Oncology Frontier: WCLC hold in Japan has attracted intense interest from Chinese doctors, would you please give a brief introduction to the features of WCLC 2017?
Dr Asamura: This is the 18th World Conference of Lung Cancer by the International Association for the Study of Lung Cancer (IASLC). The WCLC used to be held biannually, but in recent years there have been drastic changes in the treatment of patients with lung cancer. There are new drugs such as the anti-PD-1 antibody and other immunotherapies and drugs in targeted therapy, so the progress in treatment strategies has surpassed previous efforts. Therefore, we hold this conference annually now, and this is the third such annual meeting. This year, we are focusing on new treatments, especially the immunotherapies, under the title “Immunotherapy Update”. We will be especially discussing new treatments for lung cancer.
Oncology Frontier: You will give a presentation on Limited vs. Standard Surgical Resection for Small-Sized Early
Stage Lung Cancer, would you please share your opinion on this question with us?
Dr Asamura: Surgeons have been loosing our territory in recent years, but at this meeting we will be discussing the indications and skills required for things like limited resection. These procedures might be indicated for smaller size tumors and earlier cases. We will be comparing different techniques amongst different surgeons.

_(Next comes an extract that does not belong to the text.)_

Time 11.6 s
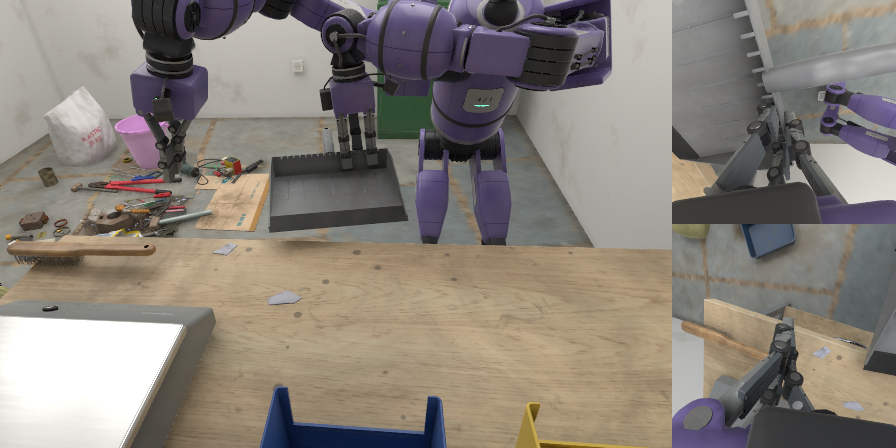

This is an interesting, old, but very important question in thoracic surgery. Lobectomy has been the standard mode of treatment for many years, but we are encountering smaller and earlier cases these days. Whether lobectomy is still the gold standard for these tumors is highly questionable. JCOG (Japanese Clinical Oncology Group) is conducting a randomized trial comparing lobectomy to segmentectomy. We are assessing the outcomes of limited resection or segmentectomy by scientifically conducted comparisons. We will have results in 2020, but until then, I should be very cautious as to whether segmentectomy would be indicated. My current impression however, is that that is a profound possibility, and that segmentectomy can be superior to lobectomy. I repeat though, that I cannot state that with absolute conviction until 2020.
《肿瘤瞭望》有幸现场采访了大会主席 Hisao Asamura教授,他在访谈中介绍了2017 WCLC的特色和重点内容。
Hisao Asamura教授在访谈中指出,由于肺癌的科学进展迅速,特别是靶向治疗药物和抗PD-1抗体等免疫疗法的研发如火如荼,肺癌治疗以前所未有的速度在进步,因此IASLC决定每年举办一次世界肺癌大会。今天,日本横滨迎来了IASLC WCLC成为年度会议后的第三次会议。 今年的WCLC聚焦了肺癌的新治疗方法,特别是免疫疗法的更新,大会对有潜力的肺癌治疗新方法展开诸多讨论。
早期肺癌的标准手术术式多年来一直是肺叶切除术,但临床上发现了越来越多的小肿瘤和更加早期的病例,肺叶切除是否仍然是这些肿瘤的金标准值得怀疑。小肿瘤早期肺癌是采用标准术式还是更小范围的切除,这是一个古老的但非常重要的问题。日本临床肿瘤学组(JCOG )开展了肺癌亚肺叶切除与肺叶切除对比的大型RCT临床研究,在2020年会看到研究结果。2017 WCLC将讨论有限切除术的适应症和技术,对不同外科医生之间技术进行比较。Hisao Asamura教授在2017 WCLC会议上有一项报告(MS 03.02: Limited vs. Standard Surgical Resection: Japanese Experience)。他的观点是,肺段切除术很可能会优于肺叶切除术,但在2020年之前还是要谨慎选择。